The conservative believes that the fabric of society is the shared social and cultural norms of society. Whether or not he claims that America was founded as a Christian nation, he remembers that America was founded, by and large, by Christians who instilled in their offspring the moral framework to exist within a society. To the conservative, humans are naturally weak and prone to temptation, and the moral, social, and cultural rules that society follows are necessary to keep people on the right path. To a conservative, the power of America is borne out of the traditions of economic freedom as defined by the Constitution and the morality inherited from the Puritans who first populated America. He believes that to continue America’s greatness, we should revere and continue following those traditions as part of our shared cultural identity.

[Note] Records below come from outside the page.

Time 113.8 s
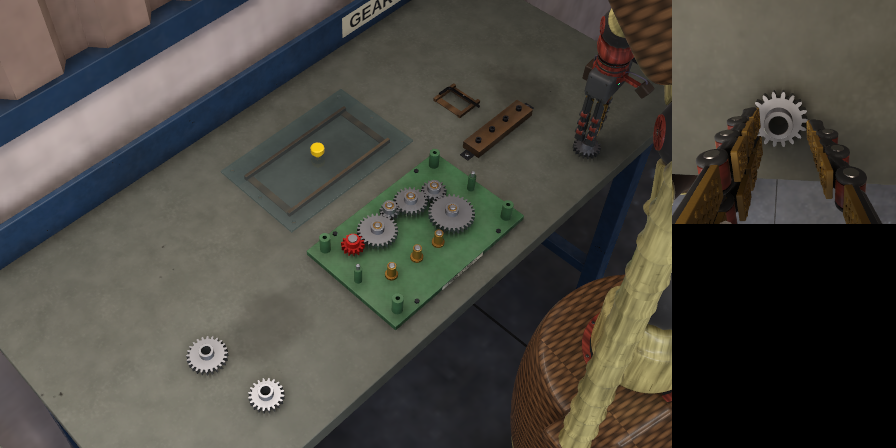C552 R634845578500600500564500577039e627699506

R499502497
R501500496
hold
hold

To the conservative, the fabric of society tears when those social norms are lightly disregarded. Gay marriage becomes a threat to a society based upon traditional marriage and nuclear families. Immigration becomes a threat not because immigrants are other races, but rather because they come from weaker nations without the rich tradition and morality of America, and thus may try to import their former country’s weaknesses into ours. Removing religion from the public sphere is a threat because society rests on continuance — if not of Christianity on a personal level — of the social morality underpinning that Christian faith, and thus godless hedonism calls into question the very underpinnings of society. People casting off traditions may unknowingly cast off traditions that are important to the future of society, and the world may not know it has occurred until the damage is already done.

The Libertarian

The libertarian believes that the fabric of society is freedom. He believes that humans are naturally strong yet cooperative individuals, who will work together towards shared goals when it is in their interest and will be tolerant of others’ goals so long as they don’t infringe upon him. He knows that some people are not content to leave people alone, and sees that the role of government in society to enforce negative rights from those who would meddle in freedom. He believes in the “emergent order” and the “invisible hand”, and that if people are largely left to their own devices to work for their own ends, the end result will be a common benefit to all. He sees America as a nation founded on a “light touch” of government, and attributes America’s success to letting people live, work, and earn freely.

To the libertarian, the fabric of society tears when people — rather than freely choosing cooperation — are forced into cooperation by government. He sees forced virtue as a tool to create resentment and acrimony between people who would normally be tolerant of each other, and sees income redistribution as legitimized theft. He believes that government should expand protection negative rights to those most in danger of oppression by the majority, but believes that when government creates positive rights for minorities it creates jealousy and destroys the common bonds of humanity. He believes that as the government grows more powerful, it becomes more profitable to attempt to control the government than to create value which improves the society in general. When government takes over, he sees all struggles become man vs. man, rather than humanity working individually and/or cooperatively towards improving standards of living.